IndustrialWaterAbstractionM3 = self.var.IndustrialConsumptiveUseMM * self.var.MMtoM3
IndustrialAbstractionFromGroundwaterM3 = np.where(
self.var.GroundwaterBodies > 0,
self.var.FractionGroundwaterUsed *
IndustrialWaterAbstractionM3, maskinfo.in_zero())

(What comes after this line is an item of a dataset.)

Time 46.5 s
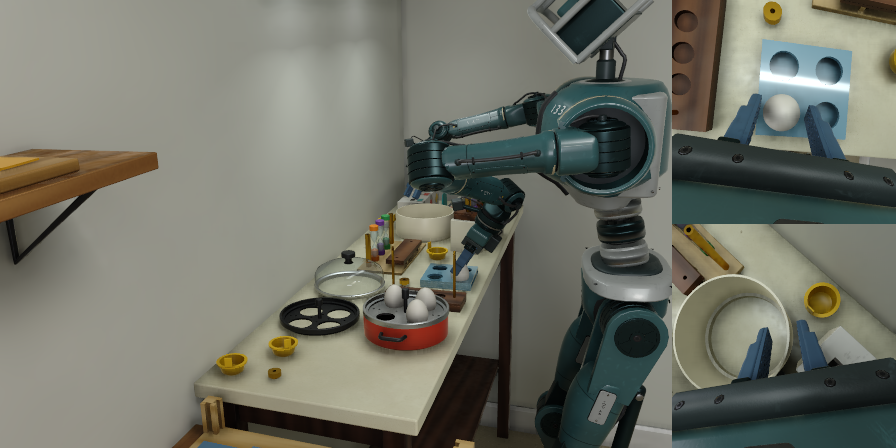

IndustrialAbstractionFromNonConventionalWaterM3 = self.var.FractionNonConventionalWaterUsed * IndustrialWaterAbstractionM3
IndustrialAbstractionFromSurfaceWaterM3 = IndustrialWaterAbstractionM3 - IndustrialAbstractionFromGroundwaterM3 - IndustrialAbstractionFromNonConventionalWaterM3
# ************************************************************
# ***** ENERGY ***********************************************
# ************************************************************
self.var.EnergyAbstractionMM = self.var.EnergyDemandMM
self.var.EnergyConsumptiveUseMM = self.var.EnergyAbstractionMM * self.var.EnergyConsumptiveUseFraction
# EnergyConsumptiveUseMM is the amount that evaporates etc
EnergyAbstractionFromSurfaceWaterM3 = self.var.EnergyConsumptiveUseMM * self.var.MMtoM3
# all taken from surface water
# ************************************************************
# ***** IRRIGATION *******************************************
# ************************************************************
# water demand from loop3 = irrigated zone
self.var.Ta[2] = np.maximum(
np.minimum(self.var.RWS[2] * self.var.TranspirMaxCorrected,
self.var.W1[2] - self.var.WWP1[2]),
maskinfo.in_zero())
IrrigationWaterDemandMM = (
self.var.TranspirMaxCorrected -
self.var.Ta[2]) * self.var.IrrigationMult
# a factor (IrrigationMult) add some water (to prevent salinisation)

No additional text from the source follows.